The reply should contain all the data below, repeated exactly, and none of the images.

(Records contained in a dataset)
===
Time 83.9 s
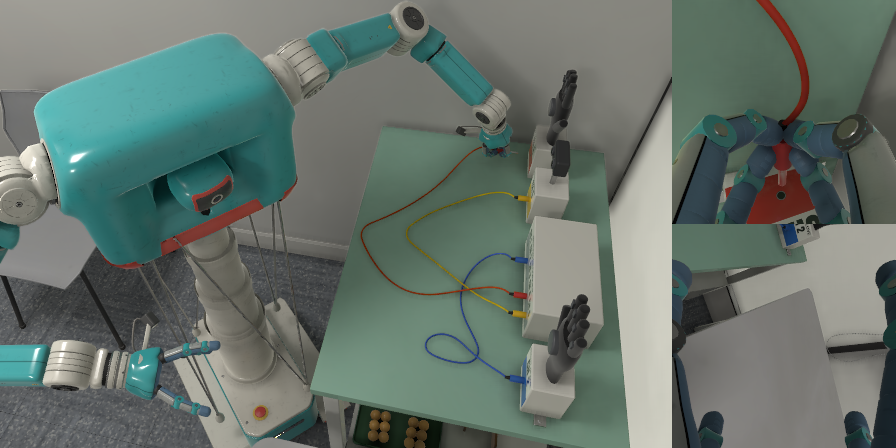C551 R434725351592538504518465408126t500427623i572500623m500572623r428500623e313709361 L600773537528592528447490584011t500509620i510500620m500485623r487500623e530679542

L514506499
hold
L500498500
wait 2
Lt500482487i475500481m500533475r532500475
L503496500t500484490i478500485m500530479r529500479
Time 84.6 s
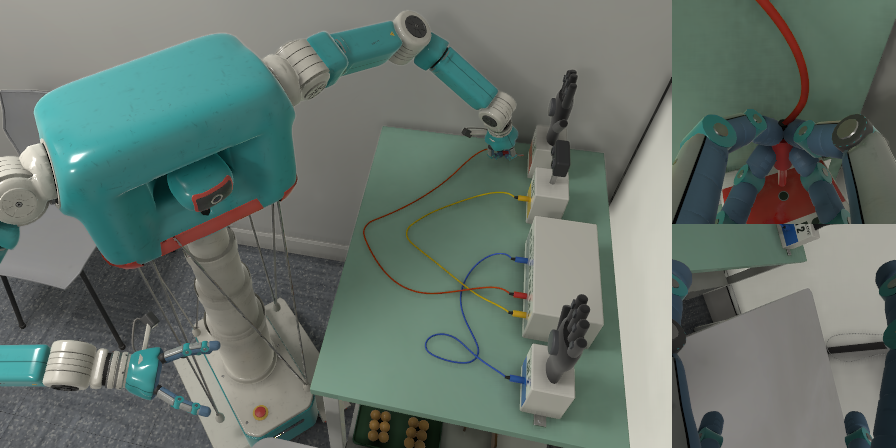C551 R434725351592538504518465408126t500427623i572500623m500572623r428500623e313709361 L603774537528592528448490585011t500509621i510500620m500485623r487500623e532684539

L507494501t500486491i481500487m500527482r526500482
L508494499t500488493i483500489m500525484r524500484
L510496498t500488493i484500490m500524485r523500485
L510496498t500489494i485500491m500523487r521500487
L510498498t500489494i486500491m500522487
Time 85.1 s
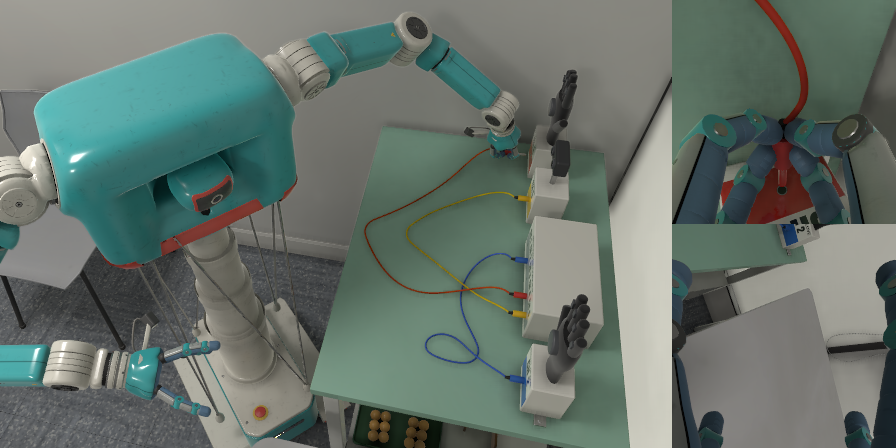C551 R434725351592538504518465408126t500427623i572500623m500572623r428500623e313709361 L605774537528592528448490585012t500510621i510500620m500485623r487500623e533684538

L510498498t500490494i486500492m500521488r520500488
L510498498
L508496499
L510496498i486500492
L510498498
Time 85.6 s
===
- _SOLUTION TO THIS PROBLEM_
Time 83.9 s
C551 R434725351592538504518465408126t500427623i572500623m500572623r428500623e313709361 L600773537528592528447490584011t500509620i510500620m500485623r487500623e530679542

L514506499
hold
L500498500
wait 2
Lt500482487i475500481m500533475r532500475
L503496500t500484490i478500485m500530479r529500479
Time 84.6 s
C551 R434725351592538504518465408126t500427623i572500623m500572623r428500623e313709361 L603774537528592528448490585011t500509621i510500620m500485623r487500623e532684539

L507494501t500486491i481500487m500527482r526500482
L508494499t500488493i483500489m500525484r524500484
L510496498t500488493i484500490m500524485r523500485
L510496498t500489494i485500491m500523487r521500487
L510498498t500489494i486500491m500522487
Time 85.1 s
C551 R434725351592538504518465408126t500427623i572500623m500572623r428500623e313709361 L605774537528592528448490585012t500510621i510500620m500485623r487500623e533684538

L510498498t500490494i486500492m500521488r520500488
L510498498
L508496499
L510496498i486500492
L510498498
Time 85.6 s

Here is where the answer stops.